‘Can Nonduality Help Me Heal?’

Nonduality is simply pointing to the wholeness you already are. And when this wholeness is seen, it is seen through the being of it. And that is already happening, right now, wherever and whoever you appear to be.

The separate self cannot really hear that though. The separate self (or ego, call it what you will) always feels incomplete and so insists that enlightenment or awakening (again, call it what you will) provide some kind of benefit for the individual self. So, this question of healing (and other questions like it) tend to come up.

This question arises from the belief and experience of separation and the fear, vulnerability and anxiety that the separate self can sometimes feel as a result of that separation. Nonduality is pointing to the absence of a separate self, the absence of the duality that says you and life are separate. This is the suggestion that you do not live your life, life lives you. If you try to find this self that so desperately wants to feel whole, wants to heal, wants comfort and so on, what do you actually find?

You can ask that question now. Who are you? What conditioned answers can you see arising?

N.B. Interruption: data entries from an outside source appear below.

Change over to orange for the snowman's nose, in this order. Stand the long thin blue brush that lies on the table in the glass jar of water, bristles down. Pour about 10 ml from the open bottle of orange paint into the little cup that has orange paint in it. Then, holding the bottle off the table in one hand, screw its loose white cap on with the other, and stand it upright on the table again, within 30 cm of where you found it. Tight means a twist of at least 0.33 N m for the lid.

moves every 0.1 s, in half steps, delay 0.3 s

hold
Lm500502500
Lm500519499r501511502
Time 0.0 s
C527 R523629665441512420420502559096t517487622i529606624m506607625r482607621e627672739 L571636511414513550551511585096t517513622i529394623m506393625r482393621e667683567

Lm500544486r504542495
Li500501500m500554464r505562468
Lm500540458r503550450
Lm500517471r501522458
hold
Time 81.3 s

You’ll likely find answers about your identity, your memories, your feelings. Deep down however, you know you are none of these finite, passing states. Health also is a state. It comes and goes, it is in constant flux. It is an ever changing state, an organic flow. Sometimes illness or sickness happens and sometimes healing happens also. As separate individuals, we so desperately want the spiritual search or the spiritual way of life to bring us great benefits.

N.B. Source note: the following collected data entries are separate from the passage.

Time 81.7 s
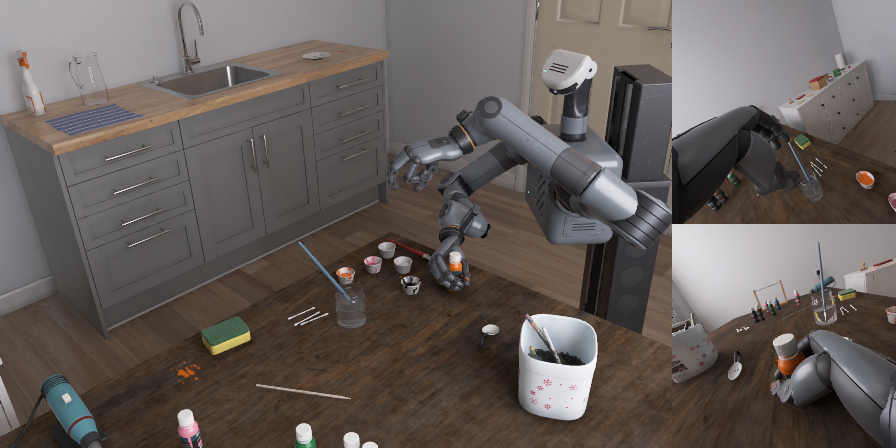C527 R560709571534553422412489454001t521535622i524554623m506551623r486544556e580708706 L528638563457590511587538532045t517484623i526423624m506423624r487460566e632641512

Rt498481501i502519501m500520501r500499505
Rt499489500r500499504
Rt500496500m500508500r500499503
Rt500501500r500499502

The paradox of awakening however is that no one wakes up. There is no one to claim enlightenment. Suddenly, all that is left is what is happening. That might be illness, that might be health. Sickness and health dissolve here. They arise and fall away together. The idea of health never appears without the idea of sickness. In the end, it’s just a lot of words and concepts, or as Shakespeare has it:

‘it is a tale
Told by an idiot, full of sound and fury,
Signifying nothing.’

In the paradox of enlightenment, the idiot is the genius, the sound and fury is silence and calm and nothing is being everything.